Luck and Adoption: The “Feel-Good” Society-Serving Narrative 

Luck is an idea that can compel us in different ways if, of course, you buy into its magical notion. Some people pay it no mind while others swear by their lucky socks, lucky numbers and other trinkets that they believe can bring good fortune. Often, luck can be a concept that may offer some solace, especially when confronted with aspects of life that can feel beyond our control.

Determining a lucky or unlucky circumstance is largely subjective. In adoption, the idea of luck has long been entered into the conversation in ways that can leave adopted people feeling different ways, particularly when they are young. Some may experience confusion or even resentment that they should feel ‘lucky’ to be adopted. Others, particularly young people who have been separated from family of origin due to abuse and/or neglect and as a result spent time in different foster care placements, may indeed consider their adoption a stroke of good fortune.

The important thing for adults to remember is that children and young people can and often do feel many ways about family separation and adoption. These feelings can and do fluctuate over time, particularly as young people grow and develop their individual  identity connected to their unique family experiences. Luck may make adults feel good about adoption, but it is important to remember that adoption does come with loss and trauma related to separation from family of origin regardless of the reason. In this way, deeming adoption ‘lucky’ may leave the adopted person feeling as though their myriad feelings are minimized into a “feel-good” narrative that serves adults and society at large.

Here are three important ways to honor the complexities of family separation and adoption  to ensure a pathway of healthy and whole identity development.   

1.      Luck can be a fun and magical idea however inserting it into the adoption narrative can be harmful to all members of the extended family of adoption. Because of the loss and trauma that is an aspect of the adoption experience in different ways for many adopted people, depicting adoption as an example of good luck can feel dismissive of its complexities. The reality is, adoption occurs because of specific circumstances in the lives of adults. The circumstances that lead to adoption can be vast and complicated. When we offer children or youth age appropriate yet truthful information about the reasons for adoption, it allows them  to mature into adults that have a healthy and realistic understanding about themselves and all of their family systems. 

 2.      Often it is individuals not connected to adoption that will offer the idea that the adopted person is ‘so lucky’ simply to have been adopted by “a good family”. Over the years of connecting to thousands of adopted persons, so many of us have heard this at some point in their life if not once, many times. Some children can internalize the concept of luck and adoption and feel as though they must always remember to be grateful for what everyone is supposed to have, the love and stability of family. It is my belief that children deserve loving, safe and stable families as a matter of human rights.
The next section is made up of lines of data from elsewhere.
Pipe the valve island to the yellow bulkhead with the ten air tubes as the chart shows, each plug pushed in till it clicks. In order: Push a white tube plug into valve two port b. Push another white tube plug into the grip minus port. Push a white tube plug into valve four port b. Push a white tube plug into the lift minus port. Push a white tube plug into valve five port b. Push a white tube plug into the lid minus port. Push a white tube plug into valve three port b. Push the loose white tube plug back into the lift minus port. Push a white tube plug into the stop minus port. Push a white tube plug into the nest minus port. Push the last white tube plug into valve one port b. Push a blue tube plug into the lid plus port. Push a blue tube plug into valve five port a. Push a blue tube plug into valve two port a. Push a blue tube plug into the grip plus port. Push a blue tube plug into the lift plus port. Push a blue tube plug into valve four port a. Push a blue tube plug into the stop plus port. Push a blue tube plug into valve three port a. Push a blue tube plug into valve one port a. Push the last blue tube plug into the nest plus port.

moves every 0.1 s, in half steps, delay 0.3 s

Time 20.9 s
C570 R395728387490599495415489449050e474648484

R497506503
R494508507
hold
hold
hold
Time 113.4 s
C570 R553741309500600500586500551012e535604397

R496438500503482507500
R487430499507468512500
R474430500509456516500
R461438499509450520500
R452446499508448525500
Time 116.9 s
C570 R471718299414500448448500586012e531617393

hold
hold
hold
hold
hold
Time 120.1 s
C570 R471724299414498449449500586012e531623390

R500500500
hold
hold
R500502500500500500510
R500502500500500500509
It really shouldn’t come down to a stroke of luck. One thing parents and caregivers tend to do is to reframe the conversation for others by pointing out that they as adults feel fortunate to have known the joys of parenthood through adoption. Yet, even that, sets the adopting parents up to have to be perfect caregivers and the parents of origin to be only grateful for their child being cared for elsewhere.  It is useful to educate people that adoption is a complicated process, and not something that should occur on a whim for anyone involved. Reframing the “lucky to be adopted” narrative can validate an adopted person's need to communicate their many different feelings about adoption and take the pressure off of a child to always have to feel grateful for what everyone is supposed to have, a loving and safe family.
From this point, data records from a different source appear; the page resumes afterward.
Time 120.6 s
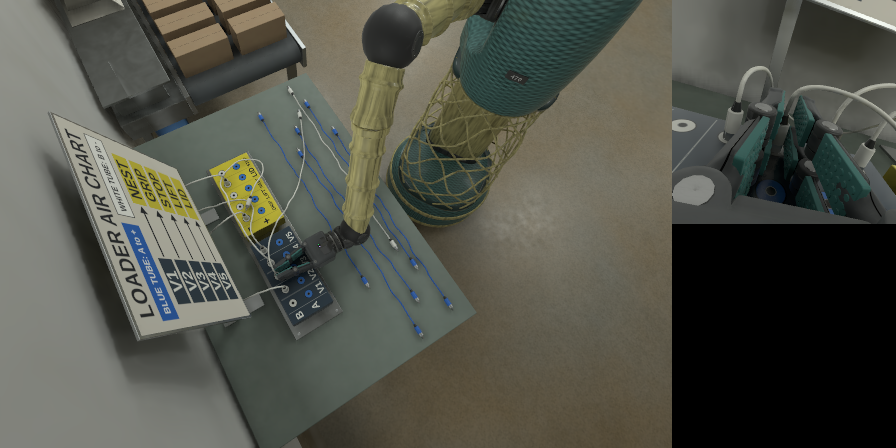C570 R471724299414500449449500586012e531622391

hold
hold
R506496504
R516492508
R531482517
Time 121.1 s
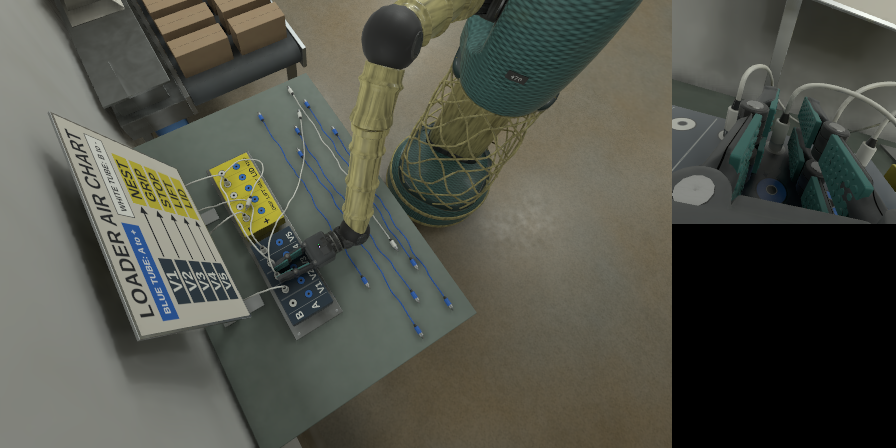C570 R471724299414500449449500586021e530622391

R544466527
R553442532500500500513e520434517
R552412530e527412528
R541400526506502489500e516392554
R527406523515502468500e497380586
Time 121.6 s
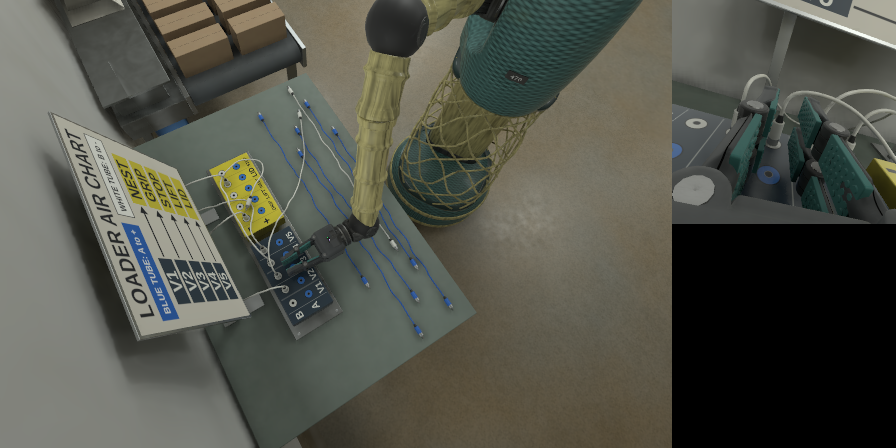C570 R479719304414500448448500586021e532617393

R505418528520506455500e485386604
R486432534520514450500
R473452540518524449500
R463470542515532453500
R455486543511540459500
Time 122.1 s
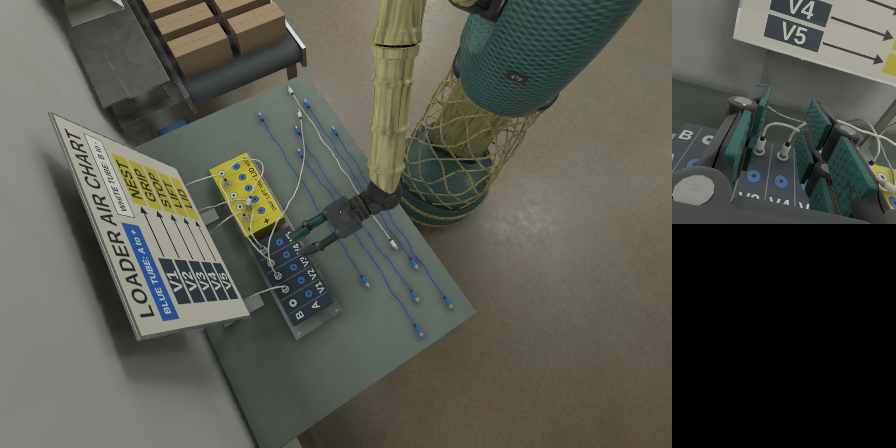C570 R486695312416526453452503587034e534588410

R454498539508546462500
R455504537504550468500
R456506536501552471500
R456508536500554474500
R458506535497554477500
3.      Since we want to remember to always validate the feelings and perspectives of the adopted person, for those who may consider the permanence of adoption a stroke of fortune in their lives it is important not to be dismissive of this perspective. Often this may be a sentiment expressed by older youth who may have spent time in one or more foster homes. When love and stability comes after this experience, it is understandable how a young person may consider this ‘lucky’ or at least ‘luckier’ than what they have known in the past. What is always necessary though is to remind the adopted person that they are entitled to feel however they wish about their experience but that they need not feel grateful simply for having come into a different family. Validate that all children deserve love and stability as a matter of human rights. Offer positive affirmations about a child’s biological and original  roots and remind children that your love for them will remain steadfast no matter how they feel about being adopted, even if these feelings fluctuate over time. 
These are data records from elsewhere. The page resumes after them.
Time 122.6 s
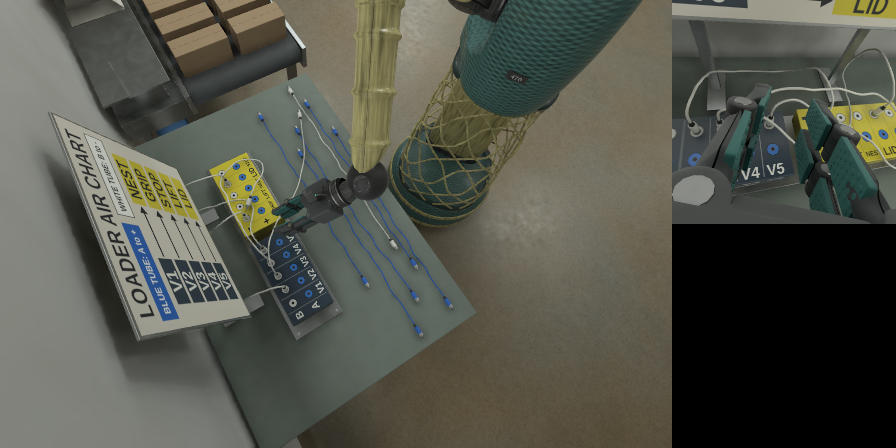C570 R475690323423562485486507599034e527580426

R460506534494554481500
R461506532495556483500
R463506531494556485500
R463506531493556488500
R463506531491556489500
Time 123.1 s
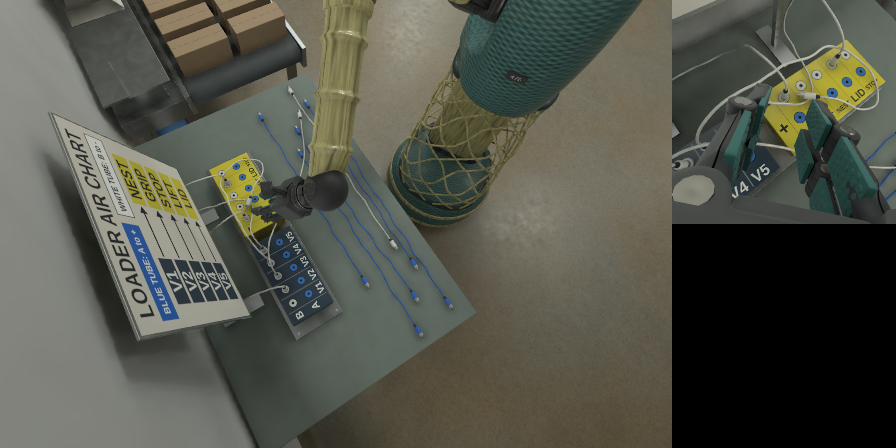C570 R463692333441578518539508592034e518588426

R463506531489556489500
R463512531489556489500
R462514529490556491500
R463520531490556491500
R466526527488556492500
Luck, and what we consider to be lucky, is always about perspective. Painting the adoption experience with a broad stroke of luck can often overshadow the deeper complexities of this experience. Educating people around you about the different perceptions on luck and adoption is an important way to support adopted people. Reminding adopted people that they have a right to their different and changing feelings about adoption (and anything else for that matter) and that this will not change your love or care for them is another essential step in supporting adopted persons of any age or stage. When adopted people are raised with healthy and realistic narratives about their experiences, and when their different feelings are lovingly validated, we can best support adopted people in developing a healthy personal and family identity. In this way we can show people faced with family separation, trauma, loss, and grief the profound blessing that they truly are.